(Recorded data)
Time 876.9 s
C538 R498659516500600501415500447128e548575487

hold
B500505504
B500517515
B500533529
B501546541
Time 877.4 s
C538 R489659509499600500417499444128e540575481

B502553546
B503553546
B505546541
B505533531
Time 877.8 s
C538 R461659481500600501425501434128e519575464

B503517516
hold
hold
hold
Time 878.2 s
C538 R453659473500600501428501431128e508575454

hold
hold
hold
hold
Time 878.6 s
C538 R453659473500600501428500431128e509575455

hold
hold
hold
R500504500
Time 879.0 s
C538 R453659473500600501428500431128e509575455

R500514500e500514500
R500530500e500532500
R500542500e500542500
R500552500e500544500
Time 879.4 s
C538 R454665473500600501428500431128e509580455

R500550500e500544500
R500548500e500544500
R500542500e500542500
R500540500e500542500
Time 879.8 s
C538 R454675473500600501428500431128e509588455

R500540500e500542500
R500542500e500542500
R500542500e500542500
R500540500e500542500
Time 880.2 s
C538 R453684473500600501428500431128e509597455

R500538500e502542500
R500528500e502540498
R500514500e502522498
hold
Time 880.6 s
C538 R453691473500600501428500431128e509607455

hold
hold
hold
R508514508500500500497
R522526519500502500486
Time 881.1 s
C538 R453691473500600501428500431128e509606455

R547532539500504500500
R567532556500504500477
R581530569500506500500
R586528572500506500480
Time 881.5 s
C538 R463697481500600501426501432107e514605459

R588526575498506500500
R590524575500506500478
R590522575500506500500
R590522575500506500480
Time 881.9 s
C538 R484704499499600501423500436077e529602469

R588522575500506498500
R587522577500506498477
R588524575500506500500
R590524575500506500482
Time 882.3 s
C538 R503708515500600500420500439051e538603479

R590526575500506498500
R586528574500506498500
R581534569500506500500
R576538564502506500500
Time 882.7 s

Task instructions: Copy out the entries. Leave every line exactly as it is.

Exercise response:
Time 876.9 s
C538 R498659516500600501415500447128e548575487

hold
B500505504
B500517515
B500533529
B501546541
Time 877.4 s
C538 R489659509499600500417499444128e540575481

B502553546
B503553546
B505546541
B505533531
Time 877.8 s
C538 R461659481500600501425501434128e519575464

B503517516
hold
hold
hold
Time 878.2 s
C538 R453659473500600501428501431128e508575454

hold
hold
hold
hold
Time 878.6 s
C538 R453659473500600501428500431128e509575455

hold
hold
hold
R500504500
Time 879.0 s
C538 R453659473500600501428500431128e509575455

R500514500e500514500
R500530500e500532500
R500542500e500542500
R500552500e500544500
Time 879.4 s
C538 R454665473500600501428500431128e509580455

R500550500e500544500
R500548500e500544500
R500542500e500542500
R500540500e500542500
Time 879.8 s
C538 R454675473500600501428500431128e509588455

R500540500e500542500
R500542500e500542500
R500542500e500542500
R500540500e500542500
Time 880.2 s
C538 R453684473500600501428500431128e509597455

R500538500e502542500
R500528500e502540498
R500514500e502522498
hold
Time 880.6 s
C538 R453691473500600501428500431128e509607455

hold
hold
hold
R508514508500500500497
R522526519500502500486
Time 881.1 s
C538 R453691473500600501428500431128e509606455

R547532539500504500500
R567532556500504500477
R581530569500506500500
R586528572500506500480
Time 881.5 s
C538 R463697481500600501426501432107e514605459

R588526575498506500500
R590524575500506500478
R590522575500506500500
R590522575500506500480
Time 881.9 s
C538 R484704499499600501423500436077e529602469

R588522575500506498500
R587522577500506498477
R588524575500506500500
R590524575500506500482
Time 882.3 s
C538 R503708515500600500420500439051e538603479

R590526575500506498500
R586528574500506498500
R581534569500506500500
R576538564502506500500
Time 882.7 s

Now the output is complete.